Alrabie Sami, Barnawi Ahmed
Faculty of Computing and Information Technology (FCIT), King Abdulaziz University, Jeddah 21589, Saudi Arabia.
Bioengineering (Basel). 2025 May 22;12(6):558. doi: 10.3390/bioengineering12060558.
In recent years, deep learning has shown promise in automating heart-sound classification. Although this approach is fast, non-invasive, and cost-effective, its diagnostic accuracy still mainly depends on the clinician's expertise, making it particularly challenging to detect rare or complex conditions. This study is motivated by two key concerns in the field of heart-sound classification. First, we observed that automatic heart-sound segmentation algorithms-commonly used for data augmentation-produce varying outcomes, raising concerns about the accuracy of both the segmentation process and the resulting classification performance.
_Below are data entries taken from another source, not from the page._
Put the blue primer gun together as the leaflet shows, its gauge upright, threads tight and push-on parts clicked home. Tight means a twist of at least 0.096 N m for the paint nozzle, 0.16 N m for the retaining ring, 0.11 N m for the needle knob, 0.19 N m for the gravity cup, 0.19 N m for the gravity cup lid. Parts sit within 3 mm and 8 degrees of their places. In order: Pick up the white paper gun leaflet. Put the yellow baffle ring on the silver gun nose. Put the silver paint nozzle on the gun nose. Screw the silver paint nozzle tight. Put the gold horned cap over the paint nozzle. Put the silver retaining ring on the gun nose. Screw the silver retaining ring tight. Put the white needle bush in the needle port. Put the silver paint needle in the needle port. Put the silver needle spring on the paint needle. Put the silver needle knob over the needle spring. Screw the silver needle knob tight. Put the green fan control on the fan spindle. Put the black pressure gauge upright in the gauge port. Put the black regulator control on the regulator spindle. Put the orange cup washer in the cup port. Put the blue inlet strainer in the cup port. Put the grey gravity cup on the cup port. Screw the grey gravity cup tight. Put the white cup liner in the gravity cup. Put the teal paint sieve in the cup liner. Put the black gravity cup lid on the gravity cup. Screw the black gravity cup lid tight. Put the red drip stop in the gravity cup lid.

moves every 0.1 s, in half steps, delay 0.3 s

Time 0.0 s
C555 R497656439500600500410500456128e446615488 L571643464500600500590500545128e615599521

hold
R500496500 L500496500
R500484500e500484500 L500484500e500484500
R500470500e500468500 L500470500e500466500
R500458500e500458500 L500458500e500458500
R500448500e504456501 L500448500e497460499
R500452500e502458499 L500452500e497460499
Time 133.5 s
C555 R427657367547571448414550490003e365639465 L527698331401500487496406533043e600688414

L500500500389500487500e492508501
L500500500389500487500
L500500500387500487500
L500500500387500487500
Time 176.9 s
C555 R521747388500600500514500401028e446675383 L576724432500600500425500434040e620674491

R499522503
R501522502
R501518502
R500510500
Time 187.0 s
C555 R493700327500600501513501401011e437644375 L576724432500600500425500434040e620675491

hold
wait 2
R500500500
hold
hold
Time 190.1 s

Second, we noticed inconsistent accuracy scores across different pretrained models, prompting the need for interpretable explanations to validate these results. We argue that without interpretability to support reported metrics, accuracy scores can be misleading because of ambiguity in how training data interact with pretrained models. Specifically, it remains unclear whether these models classify spectrogram images-generated from heart-sound signals-in a way that aligns with clinical reasoning, where experts focus on specific components of the heart cycle, such as S1, systole, S2, and diastole. To address this, we applied explainable AI (XAI) techniques with two primary objectives: (1) to assess whether the model truly focuses on clinically relevant features, thereby allowing classification results to be verified and trusted, and (2) to investigate whether incorporating attention mechanisms can improve both the performance and the model's focus on meaningful segments of the signal. To the best of our knowledge, this is the first study conducted on a manually segmented dataset, which objectively evaluates the model's behavior using XAI and explores performance enhancement by combining attention mechanisms with pretrained models. We employ the Grad-CAM method to visualize the model's attention and gain insights into the decision-making process. The experimental results show that integrating multi-head attention significantly improves both the classification accuracy and interpretability. Notably, ResNet50 with multi-head attention achieved an accuracy of 97.3%, outperforming those of both the baseline and SE-enhanced models. Moreover, the mean intersection over union (mIoU) for interpretability increased from 75.7% to 82.0%, indicating the model's improved focus on diagnostically relevant regions.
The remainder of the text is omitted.